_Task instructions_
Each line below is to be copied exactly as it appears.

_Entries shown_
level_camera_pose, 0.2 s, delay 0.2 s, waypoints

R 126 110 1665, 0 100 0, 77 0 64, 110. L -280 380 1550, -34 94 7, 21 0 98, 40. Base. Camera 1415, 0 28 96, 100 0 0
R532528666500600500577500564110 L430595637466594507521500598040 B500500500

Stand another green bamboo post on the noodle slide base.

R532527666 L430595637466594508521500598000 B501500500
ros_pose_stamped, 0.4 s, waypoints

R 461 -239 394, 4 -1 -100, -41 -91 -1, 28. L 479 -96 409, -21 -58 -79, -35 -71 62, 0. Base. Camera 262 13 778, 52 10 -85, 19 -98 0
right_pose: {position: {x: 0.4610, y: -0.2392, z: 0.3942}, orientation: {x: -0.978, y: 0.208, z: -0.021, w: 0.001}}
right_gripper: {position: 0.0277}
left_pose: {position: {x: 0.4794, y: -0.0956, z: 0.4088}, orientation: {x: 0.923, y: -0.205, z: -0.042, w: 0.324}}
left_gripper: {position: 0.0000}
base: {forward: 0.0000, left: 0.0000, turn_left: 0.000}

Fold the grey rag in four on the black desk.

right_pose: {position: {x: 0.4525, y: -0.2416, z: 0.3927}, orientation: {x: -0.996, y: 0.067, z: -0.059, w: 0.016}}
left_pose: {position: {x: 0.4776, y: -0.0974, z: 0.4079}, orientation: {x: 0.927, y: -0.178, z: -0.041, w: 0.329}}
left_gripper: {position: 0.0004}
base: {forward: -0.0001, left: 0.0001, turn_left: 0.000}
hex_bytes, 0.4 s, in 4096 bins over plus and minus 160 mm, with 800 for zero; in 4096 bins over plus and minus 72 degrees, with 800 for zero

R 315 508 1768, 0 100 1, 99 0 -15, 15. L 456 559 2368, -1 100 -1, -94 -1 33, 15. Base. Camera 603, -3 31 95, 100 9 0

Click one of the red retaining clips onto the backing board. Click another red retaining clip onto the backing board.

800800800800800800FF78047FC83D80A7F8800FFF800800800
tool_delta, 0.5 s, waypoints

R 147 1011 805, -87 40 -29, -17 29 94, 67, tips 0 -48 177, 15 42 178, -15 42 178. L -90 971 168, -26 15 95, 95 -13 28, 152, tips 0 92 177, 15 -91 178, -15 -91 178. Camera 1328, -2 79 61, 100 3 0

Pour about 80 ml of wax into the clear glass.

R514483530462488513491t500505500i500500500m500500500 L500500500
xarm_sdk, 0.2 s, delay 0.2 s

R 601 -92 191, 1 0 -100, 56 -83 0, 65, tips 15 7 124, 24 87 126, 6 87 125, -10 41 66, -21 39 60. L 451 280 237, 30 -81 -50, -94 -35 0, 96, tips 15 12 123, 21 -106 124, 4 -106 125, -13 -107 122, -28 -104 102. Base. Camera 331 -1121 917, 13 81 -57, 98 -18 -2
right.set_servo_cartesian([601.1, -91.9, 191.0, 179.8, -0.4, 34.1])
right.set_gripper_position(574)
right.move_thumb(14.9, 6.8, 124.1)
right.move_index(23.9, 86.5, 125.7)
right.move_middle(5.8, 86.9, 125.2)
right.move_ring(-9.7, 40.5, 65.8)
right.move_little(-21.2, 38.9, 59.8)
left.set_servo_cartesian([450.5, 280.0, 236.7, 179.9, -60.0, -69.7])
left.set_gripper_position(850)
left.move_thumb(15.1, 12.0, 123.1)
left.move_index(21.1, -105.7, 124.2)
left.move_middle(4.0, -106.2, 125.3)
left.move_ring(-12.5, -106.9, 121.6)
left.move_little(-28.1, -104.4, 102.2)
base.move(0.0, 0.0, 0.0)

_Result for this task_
level_camera_pose, 0.2 s, delay 0.2 s, waypoints

R 126 110 1665, 0 100 0, 77 0 64, 110. L -280 380 1550, -34 94 7, 21 0 98, 40. Base. Camera 1415, 0 28 96, 100 0 0
R532528666500600500577500564110 L430595637466594507521500598040 B500500500

Stand another green bamboo post on the noodle slide base.

R532527666 L430595637466594508521500598000 B501500500
ros_pose_stamped, 0.4 s, waypoints

R 461 -239 394, 4 -1 -100, -41 -91 -1, 28. L 479 -96 409, -21 -58 -79, -35 -71 62, 0. Base. Camera 262 13 778, 52 10 -85, 19 -98 0
right_pose: {position: {x: 0.4610, y: -0.2392, z: 0.3942}, orientation: {x: -0.978, y: 0.208, z: -0.021, w: 0.001}}
right_gripper: {position: 0.0277}
left_pose: {position: {x: 0.4794, y: -0.0956, z: 0.4088}, orientation: {x: 0.923, y: -0.205, z: -0.042, w: 0.324}}
left_gripper: {position: 0.0000}
base: {forward: 0.0000, left: 0.0000, turn_left: 0.000}

Fold the grey rag in four on the black desk.

right_pose: {position: {x: 0.4525, y: -0.2416, z: 0.3927}, orientation: {x: -0.996, y: 0.067, z: -0.059, w: 0.016}}
left_pose: {position: {x: 0.4776, y: -0.0974, z: 0.4079}, orientation: {x: 0.927, y: -0.178, z: -0.041, w: 0.329}}
left_gripper: {position: 0.0004}
base: {forward: -0.0001, left: 0.0001, turn_left: 0.000}
hex_bytes, 0.4 s, in 4096 bins over plus and minus 160 mm, with 800 for zero; in 4096 bins over plus and minus 72 degrees, with 800 for zero

R 315 508 1768, 0 100 1, 99 0 -15, 15. L 456 559 2368, -1 100 -1, -94 -1 33, 15. Base. Camera 603, -3 31 95, 100 9 0

Click one of the red retaining clips onto the backing board. Click another red retaining clip onto the backing board.

800800800800800800FF78047FC83D80A7F8800FFF800800800
tool_delta, 0.5 s, waypoints

R 147 1011 805, -87 40 -29, -17 29 94, 67, tips 0 -48 177, 15 42 178, -15 42 178. L -90 971 168, -26 15 95, 95 -13 28, 152, tips 0 92 177, 15 -91 178, -15 -91 178. Camera 1328, -2 79 61, 100 3 0

Pour about 80 ml of wax into the clear glass.

R514483530462488513491t500505500i500500500m500500500 L500500500
xarm_sdk, 0.2 s, delay 0.2 s

R 601 -92 191, 1 0 -100, 56 -83 0, 65, tips 15 7 124, 24 87 126, 6 87 125, -10 41 66, -21 39 60. L 451 280 237, 30 -81 -50, -94 -35 0, 96, tips 15 12 123, 21 -106 124, 4 -106 125, -13 -107 122, -28 -104 102. Base. Camera 331 -1121 917, 13 81 -57, 98 -18 -2
right.set_servo_cartesian([601.1, -91.9, 191.0, 179.8, -0.4, 34.1])
right.set_gripper_position(574)
right.move_thumb(14.9, 6.8, 124.1)
right.move_index(23.9, 86.5, 125.7)
right.move_middle(5.8, 86.9, 125.2)
right.move_ring(-9.7, 40.5, 65.8)
right.move_little(-21.2, 38.9, 59.8)
left.set_servo_cartesian([450.5, 280.0, 236.7, 179.9, -60.0, -69.7])
left.set_gripper_position(850)
left.move_thumb(15.1, 12.0, 123.1)
left.move_index(21.1, -105.7, 124.2)
left.move_middle(4.0, -106.2, 125.3)
left.move_ring(-12.5, -106.9, 121.6)
left.move_little(-28.1, -104.4, 102.2)
base.move(0.0, 0.0, 0.0)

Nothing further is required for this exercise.